En eso cabe el matiz de que poco tiene que ver el plantel de esta temporada con el de la pasada, si bien este Ushuaïa Ibiza Voley es bastante más fuerte de lo que se esperaba este verano de tantas dudas. Se puede entender que es un equipo menos fuerte pero finalmente sí es competitivo, y Jean Pascal Diedhiou le da sus ‘bendiciones’ con elogios: “Es mejor de lo que se esperaba, parece, yo lo veo bien por los resultados que están teniendo; se ve que es un equipo trabajador y parece que aun les faltan todavía algunos jugadores, así que supongo que si les llegan sí estaría más competo y sería más difícil jugar con ellos”. A De Stefano lo considera “un buen entrenador” y admite haber aprendido tanto de él como de Toni Gino.

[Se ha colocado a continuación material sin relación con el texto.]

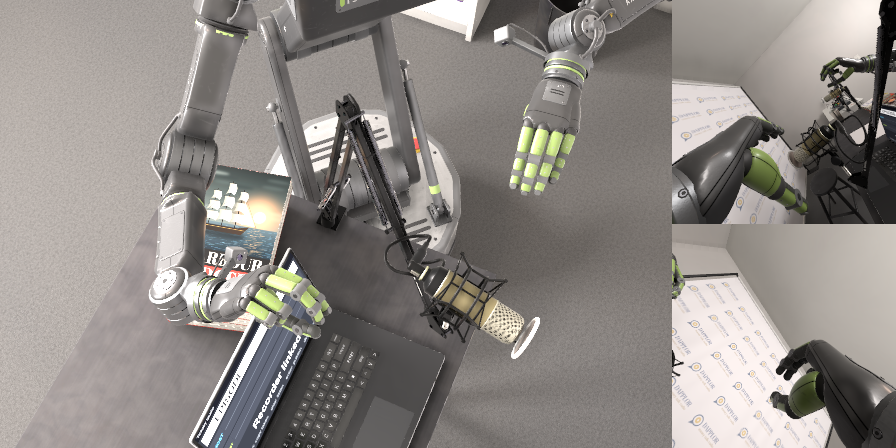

Pero precisamente a eso se está dedicando desde que llegó a Unicaja Almería, a ser un mejor jugador, más completo y competitivo, dándolo todo y admitiendo las facetas en las que tiene que mejorar. Ese es el camino, la autocrítica, y el joven central ahorrador se abre así un gran futuro: “En el tema del saque, ha sido suerte hacer dos puntos directos, pero la verdad es que me están dando bastante caña en ese aspecto para que lo vaya mejorando porque hay veces que se me va mucho; me ha sorprendido hasta a mí los dos aces a Vecindario –tono jocoso-, pero bien, supongo que será el fruto del trabajo que estamos haciendo”. Se centra un poco más en la parte a mejorar, pero no descuida potenciar sus virtudes.

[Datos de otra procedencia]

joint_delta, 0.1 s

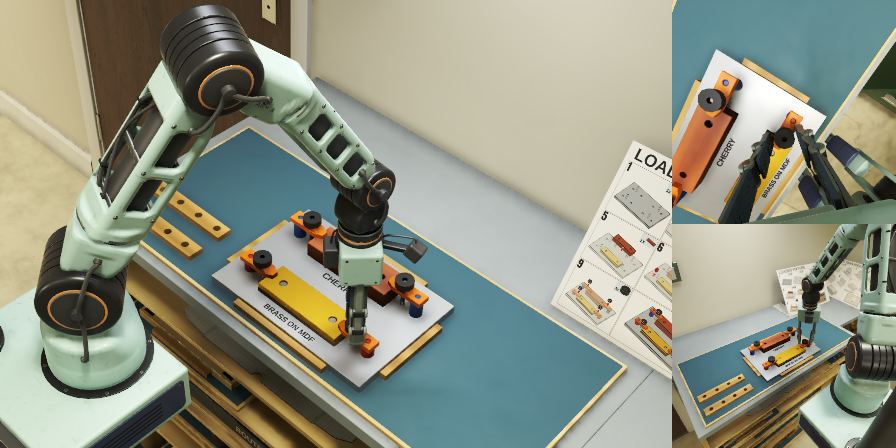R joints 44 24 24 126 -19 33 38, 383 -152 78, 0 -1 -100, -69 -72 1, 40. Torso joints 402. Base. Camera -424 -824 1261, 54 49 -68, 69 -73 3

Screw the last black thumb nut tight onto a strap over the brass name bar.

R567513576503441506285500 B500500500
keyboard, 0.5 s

Así van pasando las semanas, trabajo y trabajo: “Los ataques, para mí, es lo mejor que hago, y espero mejorar en el bloqueo, que todavía me falta un poquito en ese aspecto; estamos trabajando en ello a ver si mejoro más”. Al esfuerzo añade su dosis de garra, como ante los canarios peleando por balones imposibles: “Cada punto cuenta y entonces un balón que viene hay que intentar levantarlo, aunque me ha costado –de nuevo sonrisa-; poco a poco, porque la defensa tampoco es lo mío, pero hay que intentarlo cada vez que se pueda; es bien para el equipo y es un plus de más”. Sus dos metros y diez centímetros se fueron al suelo del Moisés Ruiz para elevar en esférico complicado, como si fuera receptor.

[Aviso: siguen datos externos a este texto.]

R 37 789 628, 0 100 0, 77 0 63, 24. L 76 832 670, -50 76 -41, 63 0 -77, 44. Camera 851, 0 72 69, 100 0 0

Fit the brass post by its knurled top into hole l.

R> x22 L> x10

En ese partido hubo que sufrir, y llegó la recompensa: “Hubo altibajos durante la semana pasada y eso pasó factura, ya que también hubo altibajos en el partido, pero supimos resolverlo y estar ahí; hubo un momento que casi se nos fue, pero menos mal que supimos arreglarlo”. No se conforma con jugar mal y ganar: “Que la semana sea mejor y que estemos todos entrenando, porque ya llega lo mejor, y sí, refuerza ganar sin jugar bien, pero siempre hay que ir poco más adelante, ya que si vamos así, cuando legan los partidos más importantes y difíciles puede estar más complicado”. Lo que se avecina es duro: “Todos los partidos los espero con bastantes ganas y me motivan mucho e intento dar lo mejor que tengo”.